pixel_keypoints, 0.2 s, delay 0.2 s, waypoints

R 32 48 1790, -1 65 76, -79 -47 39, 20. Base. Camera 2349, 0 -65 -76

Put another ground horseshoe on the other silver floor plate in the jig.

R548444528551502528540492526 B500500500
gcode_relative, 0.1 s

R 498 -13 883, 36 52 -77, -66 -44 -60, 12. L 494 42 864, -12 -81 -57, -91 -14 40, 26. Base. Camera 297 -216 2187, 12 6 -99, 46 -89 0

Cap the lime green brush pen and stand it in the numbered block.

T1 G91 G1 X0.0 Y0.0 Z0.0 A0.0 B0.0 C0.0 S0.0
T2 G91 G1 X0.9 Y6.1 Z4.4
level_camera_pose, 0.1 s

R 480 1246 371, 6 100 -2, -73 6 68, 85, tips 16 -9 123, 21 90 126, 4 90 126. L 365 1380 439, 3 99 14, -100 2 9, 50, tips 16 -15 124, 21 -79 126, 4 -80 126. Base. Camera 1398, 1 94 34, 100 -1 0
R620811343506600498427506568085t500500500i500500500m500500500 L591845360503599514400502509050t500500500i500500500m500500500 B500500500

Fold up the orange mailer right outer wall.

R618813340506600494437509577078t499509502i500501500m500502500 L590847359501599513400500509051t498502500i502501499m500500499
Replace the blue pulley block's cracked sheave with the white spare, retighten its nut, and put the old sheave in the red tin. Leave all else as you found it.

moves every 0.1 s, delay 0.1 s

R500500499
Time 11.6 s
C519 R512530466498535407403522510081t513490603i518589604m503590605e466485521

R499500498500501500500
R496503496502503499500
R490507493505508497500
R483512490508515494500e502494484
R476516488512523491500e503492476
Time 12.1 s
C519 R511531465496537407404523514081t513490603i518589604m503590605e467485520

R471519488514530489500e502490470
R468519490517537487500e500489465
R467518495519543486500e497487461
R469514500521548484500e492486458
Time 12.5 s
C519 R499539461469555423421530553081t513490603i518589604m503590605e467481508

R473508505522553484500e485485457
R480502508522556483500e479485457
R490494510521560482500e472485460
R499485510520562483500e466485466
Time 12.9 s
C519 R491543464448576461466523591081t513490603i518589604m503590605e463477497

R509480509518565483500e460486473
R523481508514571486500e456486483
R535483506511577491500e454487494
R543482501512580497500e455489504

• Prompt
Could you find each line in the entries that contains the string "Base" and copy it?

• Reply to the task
R 32 48 1790, -1 65 76, -79 -47 39, 20. Base. Camera 2349, 0 -65 -76
R 498 -13 883, 36 52 -77, -66 -44 -60, 12. L 494 42 864, -12 -81 -57, -91 -14 40, 26. Base. Camera 297 -216 2187, 12 6 -99, 46 -89 0
R 480 1246 371, 6 100 -2, -73 6 68, 85, tips 16 -9 123, 21 90 126, 4 90 126. L 365 1380 439, 3 99 14, -100 2 9, 50, tips 16 -15 124, 21 -79 126, 4 -80 126. Base. Camera 1398, 1 94 34, 100 -1 0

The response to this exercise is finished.